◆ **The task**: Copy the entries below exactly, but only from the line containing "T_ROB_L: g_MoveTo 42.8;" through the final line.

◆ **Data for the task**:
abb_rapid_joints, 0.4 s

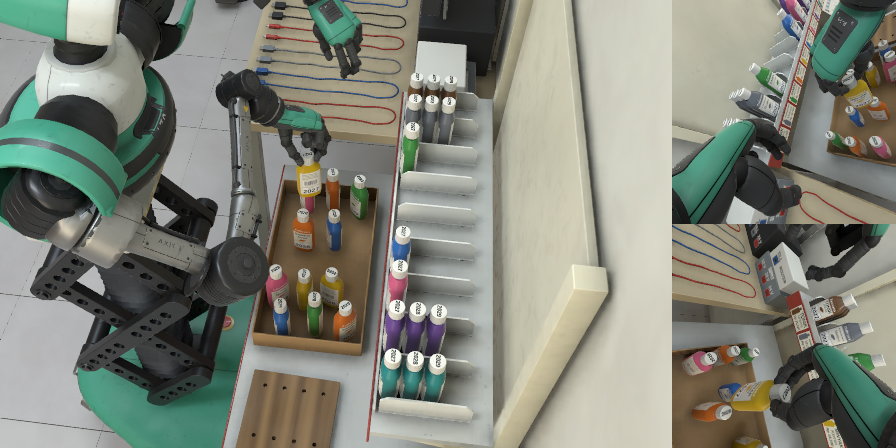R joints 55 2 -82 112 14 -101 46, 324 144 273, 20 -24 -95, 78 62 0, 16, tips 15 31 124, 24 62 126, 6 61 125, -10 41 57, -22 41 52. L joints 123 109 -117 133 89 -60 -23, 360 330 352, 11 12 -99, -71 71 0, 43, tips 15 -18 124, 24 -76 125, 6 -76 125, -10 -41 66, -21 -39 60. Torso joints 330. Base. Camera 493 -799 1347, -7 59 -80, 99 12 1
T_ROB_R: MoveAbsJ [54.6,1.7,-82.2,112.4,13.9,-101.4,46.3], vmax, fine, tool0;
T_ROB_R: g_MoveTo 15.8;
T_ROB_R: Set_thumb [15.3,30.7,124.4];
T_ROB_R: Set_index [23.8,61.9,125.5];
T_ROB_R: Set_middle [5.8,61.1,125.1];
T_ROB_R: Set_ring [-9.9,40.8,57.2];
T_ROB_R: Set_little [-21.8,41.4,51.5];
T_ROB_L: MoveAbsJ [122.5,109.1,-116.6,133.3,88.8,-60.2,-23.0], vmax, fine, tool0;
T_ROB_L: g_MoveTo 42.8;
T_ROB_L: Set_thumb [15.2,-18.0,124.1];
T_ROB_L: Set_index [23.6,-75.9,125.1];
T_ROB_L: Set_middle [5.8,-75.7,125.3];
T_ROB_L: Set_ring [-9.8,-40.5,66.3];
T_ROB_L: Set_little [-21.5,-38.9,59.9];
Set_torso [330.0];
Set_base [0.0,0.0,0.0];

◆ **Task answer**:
T_ROB_L: g_MoveTo 42.8;
T_ROB_L: Set_thumb [15.2,-18.0,124.1];
T_ROB_L: Set_index [23.6,-75.9,125.1];
T_ROB_L: Set_middle [5.8,-75.7,125.3];
T_ROB_L: Set_ring [-9.8,-40.5,66.3];
T_ROB_L: Set_little [-21.5,-38.9,59.9];
Set_torso [330.0];
Set_base [0.0,0.0,0.0];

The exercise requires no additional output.